Une décennie après la sortie de Bienvenue chez les Ch'tis, un des films français les plus courus de tous les temps, Dany Boon remet ça avec La Ch'tite famille, un autre immense succès qui a déjà dépassé les 5,7 millions d'entrées en France.
Il ne s'agit toutefois pas d'une suite, mais d'une histoire originale. Ayant fabulé sur ses origines modestes afin d'établir sa carrière, un populaire designer (Boon) doit affronter ses mensonges. Surtout qu'un accident lui a rendu son identité ch'ti, au grand dam de son amoureuse, mais pas de sa propre famille qui n'a pas vue depuis des lunes.
Les malaises sont nombreux devant ce long métrage qui confronte - air connu - la méchante ville snob et superficielle aux gentils habitants authentiques. Une dualité provinciale qui élève le mépris social à un rang inégalé. Pourquoi est-ce que la famille délaissée doit automatiquement ressembler à des gueux sans classe et sans manière? On aurait fait la même chose au Québec qu'on aurait taxé la production de tous les noms (pensons seulement à Super Troopers 2). Jouer des clichés et des stéréotypes est une chose, le faire avec doigté et respect en est une autre. La caricature est tellement appuyée qu'on a tôt fait de décrocher.
Si seulement le film était cocasse, on lui aurait sans doute pardonné ses défauts. Or, c'est rarement le cas. L'humour tient à 85 % sur le dos de gags linguistiques, à cette façon si particulière et colorée des gens du Nord de parler. Encore là, on joue le jeu des différences avec ces poissons hors de l'eau qui doivent interagir à l'extérieur de leur milieu. L'orthophoniste, les imbroglios vocaux, les jeux de mots élémentaires (mélanger « sa muse » avec « s'amuse ») : tout y passe pendant 1h45 minutes. Les comédiens d'expérience que sont Line Renaud, Valérie Bonneton et Guy Lecluyse s'acquittent honorablement de la tâche même si les accents en place varient grandement. Quelle tristesse, toutefois, d'avoir fait appel au grand Pierre Richard pour le voir saboter son talent dans des scènes qui ne servent absolument à rien.
Le récit devient intéressant lorsqu'il se concentre sur le héros, campé sobrement par Dany Boon. C'est là qu'on a enfin accès à une partie de son humanité. La chimie romantique développée avec Laurence Arné qui interprète sa compagne est également louable, ayant précédemment fait ses preuves sur Radin!. L'espace de quelques moments, on entrevoit la fine oeuvre sur l'identité, la culture et les secrets de famille que cela aurait pu donner.

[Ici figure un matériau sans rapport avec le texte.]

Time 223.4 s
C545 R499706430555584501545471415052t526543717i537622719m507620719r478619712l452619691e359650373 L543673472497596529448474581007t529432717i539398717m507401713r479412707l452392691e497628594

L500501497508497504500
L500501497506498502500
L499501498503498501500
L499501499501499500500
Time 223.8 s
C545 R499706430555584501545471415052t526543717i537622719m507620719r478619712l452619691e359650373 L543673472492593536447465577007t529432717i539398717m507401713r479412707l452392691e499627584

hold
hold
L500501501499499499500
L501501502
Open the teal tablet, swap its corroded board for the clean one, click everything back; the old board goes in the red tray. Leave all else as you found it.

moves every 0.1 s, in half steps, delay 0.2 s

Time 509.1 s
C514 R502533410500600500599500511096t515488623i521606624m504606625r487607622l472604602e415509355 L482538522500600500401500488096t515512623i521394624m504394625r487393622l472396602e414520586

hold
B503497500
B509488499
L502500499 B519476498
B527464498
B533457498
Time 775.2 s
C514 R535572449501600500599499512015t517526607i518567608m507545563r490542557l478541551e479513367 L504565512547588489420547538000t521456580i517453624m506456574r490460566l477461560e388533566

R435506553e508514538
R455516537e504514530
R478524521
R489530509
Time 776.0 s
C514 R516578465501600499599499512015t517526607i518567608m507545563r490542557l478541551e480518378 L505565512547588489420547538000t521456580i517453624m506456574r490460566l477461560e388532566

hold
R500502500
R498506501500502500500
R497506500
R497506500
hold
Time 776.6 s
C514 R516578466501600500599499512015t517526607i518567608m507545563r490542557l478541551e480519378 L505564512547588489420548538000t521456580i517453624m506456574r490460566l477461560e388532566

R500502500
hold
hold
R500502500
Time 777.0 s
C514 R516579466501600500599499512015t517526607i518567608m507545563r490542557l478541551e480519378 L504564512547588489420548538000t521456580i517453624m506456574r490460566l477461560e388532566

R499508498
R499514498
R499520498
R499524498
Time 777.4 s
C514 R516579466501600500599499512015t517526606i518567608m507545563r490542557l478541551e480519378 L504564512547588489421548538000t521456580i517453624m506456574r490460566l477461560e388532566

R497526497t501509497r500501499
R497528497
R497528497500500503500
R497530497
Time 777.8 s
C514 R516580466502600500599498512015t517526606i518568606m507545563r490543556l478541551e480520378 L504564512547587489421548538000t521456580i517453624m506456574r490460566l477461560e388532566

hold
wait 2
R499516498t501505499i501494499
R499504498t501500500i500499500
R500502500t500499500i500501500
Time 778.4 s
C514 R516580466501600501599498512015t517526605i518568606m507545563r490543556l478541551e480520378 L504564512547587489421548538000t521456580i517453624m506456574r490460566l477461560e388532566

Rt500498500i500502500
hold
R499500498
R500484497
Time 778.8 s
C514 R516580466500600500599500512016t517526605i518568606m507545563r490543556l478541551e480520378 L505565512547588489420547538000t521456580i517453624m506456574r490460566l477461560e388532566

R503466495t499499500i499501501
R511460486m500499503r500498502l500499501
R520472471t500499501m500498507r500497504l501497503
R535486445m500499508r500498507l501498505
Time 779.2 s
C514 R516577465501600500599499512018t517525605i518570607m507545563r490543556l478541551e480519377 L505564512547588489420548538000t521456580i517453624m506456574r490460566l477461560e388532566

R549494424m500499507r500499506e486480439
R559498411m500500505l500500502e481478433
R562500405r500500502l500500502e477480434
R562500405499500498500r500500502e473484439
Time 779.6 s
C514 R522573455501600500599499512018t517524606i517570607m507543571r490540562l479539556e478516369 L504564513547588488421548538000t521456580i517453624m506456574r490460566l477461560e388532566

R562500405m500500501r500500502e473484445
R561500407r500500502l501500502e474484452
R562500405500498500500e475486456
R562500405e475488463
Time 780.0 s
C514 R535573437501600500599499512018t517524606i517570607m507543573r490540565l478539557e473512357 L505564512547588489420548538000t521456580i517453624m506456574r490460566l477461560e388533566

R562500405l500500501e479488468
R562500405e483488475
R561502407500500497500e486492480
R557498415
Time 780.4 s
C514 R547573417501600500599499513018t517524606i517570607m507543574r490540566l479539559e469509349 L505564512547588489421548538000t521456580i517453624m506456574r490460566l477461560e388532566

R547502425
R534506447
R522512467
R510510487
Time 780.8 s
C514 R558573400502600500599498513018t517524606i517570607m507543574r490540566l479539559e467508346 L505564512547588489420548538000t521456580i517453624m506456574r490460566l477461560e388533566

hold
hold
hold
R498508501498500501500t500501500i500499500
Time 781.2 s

C'était avant qu'un script surchargé et qu'une mise en scène décorative amènent le propos vers la facilité. Déjà qu'il faille se forcer pour sourire (même après 10 fois, tomber d'une chaise à trois pieds ne devient pas soudainement drôle), l'entrée vers le drame se fait toujours avec la même mélodie mièvre. C'est en entendant ces quelques notes de piano qu'on est censé être ému? Même le chien de Pavlov ne salivait pas aussi rapidement. Seul le propos moralisateur change, provenant généralement d'une fillette qui déclare sur le ton le moins naturel du monde un poncif du genre «Vous les grands, vous connaissez trop la vie...». Au moins, on peut compter sur une agréable finale enchantée et un générique plein de bloopers, comme dans les efforts de Jackie Chan des années 90.
Il y a dix ans, on riait à gorge déployée devant Bienvenue chez les Ch'tis, qui trouvait sans cesse l'angle approprié pour se moquer des travers de ses savoureux personnages. Le temps a bien changé et les récents échecs de Boon - Rien à déclarer, Supercondriaque, Raid dingue - pèsent lourd dans la balance, semblant avoir affecté la confiance du scénariste à pondre des dialogues forts, des situations irrésistibles. Autant on apprécie énormément les bons films à vocation populaire (« le cinéma pour les spectateurs », comme répète souvent l'acteur en entrevue), autant La Ch'tite famille ne remplit pas adéquatement sa mission. Surtout à côté de comédies grand public comme Le sens de la fête et La famille Bélier qui, sans être parfaites, mettaient instantanément de bonne humeur en faisant confiance à l'intelligence des cinéphiles.